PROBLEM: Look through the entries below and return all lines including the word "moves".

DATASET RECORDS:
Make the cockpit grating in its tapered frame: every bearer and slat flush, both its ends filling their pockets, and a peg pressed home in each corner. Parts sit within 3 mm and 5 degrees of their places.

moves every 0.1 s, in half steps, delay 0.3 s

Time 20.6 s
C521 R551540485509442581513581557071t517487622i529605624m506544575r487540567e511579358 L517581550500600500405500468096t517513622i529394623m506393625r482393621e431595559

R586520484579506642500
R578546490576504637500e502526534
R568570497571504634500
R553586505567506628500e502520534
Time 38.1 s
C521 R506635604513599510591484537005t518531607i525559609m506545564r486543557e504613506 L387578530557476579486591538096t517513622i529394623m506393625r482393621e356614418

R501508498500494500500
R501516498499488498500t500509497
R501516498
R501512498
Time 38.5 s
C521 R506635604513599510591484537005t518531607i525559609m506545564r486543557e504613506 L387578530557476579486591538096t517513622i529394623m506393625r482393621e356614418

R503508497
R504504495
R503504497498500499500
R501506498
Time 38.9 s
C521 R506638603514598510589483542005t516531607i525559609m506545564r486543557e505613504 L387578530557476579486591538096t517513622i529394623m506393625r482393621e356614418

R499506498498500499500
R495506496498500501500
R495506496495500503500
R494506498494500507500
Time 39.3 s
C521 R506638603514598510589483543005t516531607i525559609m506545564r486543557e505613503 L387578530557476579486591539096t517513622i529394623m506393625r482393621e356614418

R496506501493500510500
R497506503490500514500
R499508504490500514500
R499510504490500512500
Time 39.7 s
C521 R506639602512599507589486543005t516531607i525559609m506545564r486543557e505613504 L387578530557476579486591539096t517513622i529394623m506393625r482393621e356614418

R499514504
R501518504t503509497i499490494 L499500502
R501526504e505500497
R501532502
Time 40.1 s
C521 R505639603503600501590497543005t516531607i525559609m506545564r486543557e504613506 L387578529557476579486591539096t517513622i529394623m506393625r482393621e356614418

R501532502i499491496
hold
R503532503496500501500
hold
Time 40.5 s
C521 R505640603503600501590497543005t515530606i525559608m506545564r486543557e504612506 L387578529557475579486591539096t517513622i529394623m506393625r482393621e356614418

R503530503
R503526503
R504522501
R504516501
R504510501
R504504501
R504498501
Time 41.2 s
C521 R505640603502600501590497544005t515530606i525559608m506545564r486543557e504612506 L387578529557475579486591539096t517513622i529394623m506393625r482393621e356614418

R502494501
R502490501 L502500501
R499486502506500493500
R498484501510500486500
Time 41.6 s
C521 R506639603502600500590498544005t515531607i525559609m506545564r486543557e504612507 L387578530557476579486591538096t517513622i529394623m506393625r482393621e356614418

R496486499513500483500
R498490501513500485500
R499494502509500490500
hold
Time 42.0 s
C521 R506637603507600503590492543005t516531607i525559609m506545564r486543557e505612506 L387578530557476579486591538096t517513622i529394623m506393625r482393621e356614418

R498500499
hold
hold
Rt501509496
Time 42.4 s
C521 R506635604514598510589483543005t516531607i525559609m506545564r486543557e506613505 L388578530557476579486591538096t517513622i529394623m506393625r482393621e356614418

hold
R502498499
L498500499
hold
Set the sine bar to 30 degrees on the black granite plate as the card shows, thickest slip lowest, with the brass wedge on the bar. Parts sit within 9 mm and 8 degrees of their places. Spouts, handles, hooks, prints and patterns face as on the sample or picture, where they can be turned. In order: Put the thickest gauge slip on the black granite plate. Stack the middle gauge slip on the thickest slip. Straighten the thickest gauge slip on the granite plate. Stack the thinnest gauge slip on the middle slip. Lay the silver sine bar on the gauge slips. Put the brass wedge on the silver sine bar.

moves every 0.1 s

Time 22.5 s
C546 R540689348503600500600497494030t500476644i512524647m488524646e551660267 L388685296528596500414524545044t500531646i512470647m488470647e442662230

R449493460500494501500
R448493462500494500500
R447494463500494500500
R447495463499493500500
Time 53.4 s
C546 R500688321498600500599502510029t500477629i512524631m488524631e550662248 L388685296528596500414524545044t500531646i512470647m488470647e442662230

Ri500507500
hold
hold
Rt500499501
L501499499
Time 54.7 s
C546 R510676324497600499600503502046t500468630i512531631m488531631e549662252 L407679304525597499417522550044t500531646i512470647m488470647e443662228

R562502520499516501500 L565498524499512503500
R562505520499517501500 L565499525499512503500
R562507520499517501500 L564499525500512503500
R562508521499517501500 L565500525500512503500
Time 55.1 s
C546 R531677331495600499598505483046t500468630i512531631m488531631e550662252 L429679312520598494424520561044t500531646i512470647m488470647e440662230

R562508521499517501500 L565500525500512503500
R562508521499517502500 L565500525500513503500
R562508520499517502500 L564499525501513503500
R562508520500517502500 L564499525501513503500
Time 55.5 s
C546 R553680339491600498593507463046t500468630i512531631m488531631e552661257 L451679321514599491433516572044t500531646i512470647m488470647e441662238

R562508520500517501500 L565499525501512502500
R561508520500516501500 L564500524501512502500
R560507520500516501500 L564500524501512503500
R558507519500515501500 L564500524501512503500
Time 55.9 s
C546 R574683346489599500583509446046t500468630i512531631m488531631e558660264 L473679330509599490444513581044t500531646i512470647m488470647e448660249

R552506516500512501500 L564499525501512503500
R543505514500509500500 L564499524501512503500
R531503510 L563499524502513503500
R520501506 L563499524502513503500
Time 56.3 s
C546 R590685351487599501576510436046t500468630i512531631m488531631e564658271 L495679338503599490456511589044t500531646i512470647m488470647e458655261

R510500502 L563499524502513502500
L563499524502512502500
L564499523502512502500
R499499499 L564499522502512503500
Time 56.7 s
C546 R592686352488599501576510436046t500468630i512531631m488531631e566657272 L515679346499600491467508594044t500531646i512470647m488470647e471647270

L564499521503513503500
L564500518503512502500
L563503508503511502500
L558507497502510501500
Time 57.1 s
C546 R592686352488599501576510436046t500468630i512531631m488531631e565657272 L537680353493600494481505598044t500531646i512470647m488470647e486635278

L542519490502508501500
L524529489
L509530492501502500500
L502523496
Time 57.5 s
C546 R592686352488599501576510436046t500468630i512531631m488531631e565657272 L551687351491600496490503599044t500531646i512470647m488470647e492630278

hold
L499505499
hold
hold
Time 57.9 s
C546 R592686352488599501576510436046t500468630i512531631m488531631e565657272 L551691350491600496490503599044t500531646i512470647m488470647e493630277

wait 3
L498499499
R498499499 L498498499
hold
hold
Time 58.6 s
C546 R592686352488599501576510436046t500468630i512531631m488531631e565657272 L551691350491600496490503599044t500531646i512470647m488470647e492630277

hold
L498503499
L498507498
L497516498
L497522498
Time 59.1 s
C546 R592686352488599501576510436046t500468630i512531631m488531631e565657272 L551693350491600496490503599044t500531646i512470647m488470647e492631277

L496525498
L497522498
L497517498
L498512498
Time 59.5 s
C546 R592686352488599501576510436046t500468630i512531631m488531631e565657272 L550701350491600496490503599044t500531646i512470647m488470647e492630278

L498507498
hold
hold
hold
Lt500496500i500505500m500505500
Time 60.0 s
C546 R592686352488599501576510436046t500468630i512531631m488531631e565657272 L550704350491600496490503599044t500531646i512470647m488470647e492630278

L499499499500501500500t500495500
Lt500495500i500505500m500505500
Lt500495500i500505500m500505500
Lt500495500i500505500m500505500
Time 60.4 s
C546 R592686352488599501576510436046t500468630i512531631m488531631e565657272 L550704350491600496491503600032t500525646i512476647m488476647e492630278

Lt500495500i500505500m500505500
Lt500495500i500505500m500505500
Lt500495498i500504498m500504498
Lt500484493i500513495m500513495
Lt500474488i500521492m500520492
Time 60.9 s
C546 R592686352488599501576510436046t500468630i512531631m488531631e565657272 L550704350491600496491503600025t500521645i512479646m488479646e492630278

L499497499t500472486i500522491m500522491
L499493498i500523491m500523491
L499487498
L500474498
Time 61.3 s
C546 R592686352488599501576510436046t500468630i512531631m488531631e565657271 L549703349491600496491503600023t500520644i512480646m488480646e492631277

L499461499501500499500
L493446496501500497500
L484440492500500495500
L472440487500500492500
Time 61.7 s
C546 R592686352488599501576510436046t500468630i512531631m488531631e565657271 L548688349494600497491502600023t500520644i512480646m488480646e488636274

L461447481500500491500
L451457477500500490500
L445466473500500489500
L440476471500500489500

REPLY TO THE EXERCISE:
moves every 0.1 s, in half steps, delay 0.3 s
moves every 0.1 s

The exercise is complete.